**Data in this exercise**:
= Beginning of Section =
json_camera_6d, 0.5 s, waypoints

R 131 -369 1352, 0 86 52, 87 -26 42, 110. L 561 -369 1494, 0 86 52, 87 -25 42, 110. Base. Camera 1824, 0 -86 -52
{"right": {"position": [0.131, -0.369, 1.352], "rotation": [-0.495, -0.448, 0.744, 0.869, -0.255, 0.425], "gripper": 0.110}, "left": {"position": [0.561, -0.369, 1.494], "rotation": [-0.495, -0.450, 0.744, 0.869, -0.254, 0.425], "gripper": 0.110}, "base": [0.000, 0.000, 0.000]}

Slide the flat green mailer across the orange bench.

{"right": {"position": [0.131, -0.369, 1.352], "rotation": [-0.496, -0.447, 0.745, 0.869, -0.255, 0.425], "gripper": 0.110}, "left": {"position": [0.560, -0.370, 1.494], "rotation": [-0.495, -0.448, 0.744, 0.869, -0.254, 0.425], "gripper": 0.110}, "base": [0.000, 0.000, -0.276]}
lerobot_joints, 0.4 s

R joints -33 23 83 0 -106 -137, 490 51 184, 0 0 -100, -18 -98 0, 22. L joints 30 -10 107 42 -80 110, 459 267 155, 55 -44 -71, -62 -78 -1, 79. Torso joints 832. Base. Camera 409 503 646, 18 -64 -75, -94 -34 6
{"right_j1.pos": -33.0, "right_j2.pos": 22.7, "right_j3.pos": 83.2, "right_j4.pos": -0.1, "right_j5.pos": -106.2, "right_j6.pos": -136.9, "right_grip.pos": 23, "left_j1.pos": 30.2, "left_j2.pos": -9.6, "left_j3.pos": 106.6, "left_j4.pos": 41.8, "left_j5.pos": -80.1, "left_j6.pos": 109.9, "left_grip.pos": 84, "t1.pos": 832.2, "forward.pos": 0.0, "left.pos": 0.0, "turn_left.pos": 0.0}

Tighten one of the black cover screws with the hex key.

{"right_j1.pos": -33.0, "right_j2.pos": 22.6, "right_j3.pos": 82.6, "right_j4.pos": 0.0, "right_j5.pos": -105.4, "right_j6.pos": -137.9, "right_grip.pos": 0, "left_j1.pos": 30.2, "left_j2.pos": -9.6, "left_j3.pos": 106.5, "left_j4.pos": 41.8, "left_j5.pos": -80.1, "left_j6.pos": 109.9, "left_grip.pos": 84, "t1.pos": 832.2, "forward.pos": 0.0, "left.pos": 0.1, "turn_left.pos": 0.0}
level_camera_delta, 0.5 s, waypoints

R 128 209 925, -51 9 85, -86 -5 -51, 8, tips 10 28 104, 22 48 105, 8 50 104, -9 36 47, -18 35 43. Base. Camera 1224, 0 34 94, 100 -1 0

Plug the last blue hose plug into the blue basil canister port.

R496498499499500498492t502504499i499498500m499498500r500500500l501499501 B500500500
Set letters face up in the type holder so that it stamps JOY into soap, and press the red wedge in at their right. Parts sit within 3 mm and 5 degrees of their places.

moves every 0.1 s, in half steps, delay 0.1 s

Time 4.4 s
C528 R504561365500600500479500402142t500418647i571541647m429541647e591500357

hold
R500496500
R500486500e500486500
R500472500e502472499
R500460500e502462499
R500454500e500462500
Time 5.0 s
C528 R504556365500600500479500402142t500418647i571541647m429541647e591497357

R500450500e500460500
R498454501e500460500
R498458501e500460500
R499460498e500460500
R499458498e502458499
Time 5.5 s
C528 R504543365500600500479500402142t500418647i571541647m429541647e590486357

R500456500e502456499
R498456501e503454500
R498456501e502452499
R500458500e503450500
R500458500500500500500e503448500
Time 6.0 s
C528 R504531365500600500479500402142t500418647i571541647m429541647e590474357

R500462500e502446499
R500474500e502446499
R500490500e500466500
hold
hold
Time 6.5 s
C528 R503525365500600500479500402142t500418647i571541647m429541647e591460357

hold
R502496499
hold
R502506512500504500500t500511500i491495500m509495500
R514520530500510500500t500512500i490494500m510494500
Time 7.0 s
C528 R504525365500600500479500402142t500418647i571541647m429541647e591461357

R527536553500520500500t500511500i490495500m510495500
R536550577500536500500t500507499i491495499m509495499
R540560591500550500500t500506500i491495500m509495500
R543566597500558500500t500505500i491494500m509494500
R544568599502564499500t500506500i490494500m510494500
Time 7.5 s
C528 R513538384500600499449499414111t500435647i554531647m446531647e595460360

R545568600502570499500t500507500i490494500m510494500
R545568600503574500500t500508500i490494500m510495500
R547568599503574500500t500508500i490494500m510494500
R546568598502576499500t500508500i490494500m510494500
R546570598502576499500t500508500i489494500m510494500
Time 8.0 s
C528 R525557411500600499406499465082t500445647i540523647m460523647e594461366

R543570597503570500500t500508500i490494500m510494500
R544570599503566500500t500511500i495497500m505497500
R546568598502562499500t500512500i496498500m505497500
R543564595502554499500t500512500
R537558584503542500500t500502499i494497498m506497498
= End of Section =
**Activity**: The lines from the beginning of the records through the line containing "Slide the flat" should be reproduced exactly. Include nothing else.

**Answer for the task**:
json_camera_6d, 0.5 s, waypoints

R 131 -369 1352, 0 86 52, 87 -26 42, 110. L 561 -369 1494, 0 86 52, 87 -25 42, 110. Base. Camera 1824, 0 -86 -52
{"right": {"position": [0.131, -0.369, 1.352], "rotation": [-0.495, -0.448, 0.744, 0.869, -0.255, 0.425], "gripper": 0.110}, "left": {"position": [0.561, -0.369, 1.494], "rotation": [-0.495, -0.450, 0.744, 0.869, -0.254, 0.425], "gripper": 0.110}, "base": [0.000, 0.000, 0.000]}

Slide the flat green mailer across the orange bench.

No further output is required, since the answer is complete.